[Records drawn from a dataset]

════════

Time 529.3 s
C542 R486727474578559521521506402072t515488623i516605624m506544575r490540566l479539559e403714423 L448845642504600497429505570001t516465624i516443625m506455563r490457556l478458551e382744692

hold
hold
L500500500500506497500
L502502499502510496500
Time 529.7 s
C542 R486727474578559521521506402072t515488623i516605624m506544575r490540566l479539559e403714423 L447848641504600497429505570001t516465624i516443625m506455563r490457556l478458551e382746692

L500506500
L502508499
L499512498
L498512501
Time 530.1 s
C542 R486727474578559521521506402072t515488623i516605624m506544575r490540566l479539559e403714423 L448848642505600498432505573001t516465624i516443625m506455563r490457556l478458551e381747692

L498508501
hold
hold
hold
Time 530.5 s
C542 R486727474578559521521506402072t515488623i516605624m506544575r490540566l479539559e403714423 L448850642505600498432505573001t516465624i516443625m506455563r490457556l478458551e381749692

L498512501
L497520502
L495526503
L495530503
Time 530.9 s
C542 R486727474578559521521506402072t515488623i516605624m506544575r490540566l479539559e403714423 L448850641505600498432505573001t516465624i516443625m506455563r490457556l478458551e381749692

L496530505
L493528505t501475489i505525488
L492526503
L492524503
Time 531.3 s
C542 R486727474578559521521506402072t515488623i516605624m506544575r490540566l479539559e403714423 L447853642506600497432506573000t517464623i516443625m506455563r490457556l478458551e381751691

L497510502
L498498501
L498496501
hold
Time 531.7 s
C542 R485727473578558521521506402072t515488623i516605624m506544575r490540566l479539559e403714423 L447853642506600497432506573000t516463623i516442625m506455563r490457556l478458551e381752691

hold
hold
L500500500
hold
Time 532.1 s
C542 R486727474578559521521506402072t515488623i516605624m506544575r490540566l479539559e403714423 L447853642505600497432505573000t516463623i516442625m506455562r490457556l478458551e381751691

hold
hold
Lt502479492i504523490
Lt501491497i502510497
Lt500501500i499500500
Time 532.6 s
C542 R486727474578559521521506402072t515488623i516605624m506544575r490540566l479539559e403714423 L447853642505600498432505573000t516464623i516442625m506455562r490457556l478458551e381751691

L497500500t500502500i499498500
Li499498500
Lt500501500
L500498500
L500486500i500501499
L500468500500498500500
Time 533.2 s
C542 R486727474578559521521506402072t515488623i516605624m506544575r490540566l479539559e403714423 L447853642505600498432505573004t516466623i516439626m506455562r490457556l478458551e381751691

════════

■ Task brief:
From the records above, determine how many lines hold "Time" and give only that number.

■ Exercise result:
10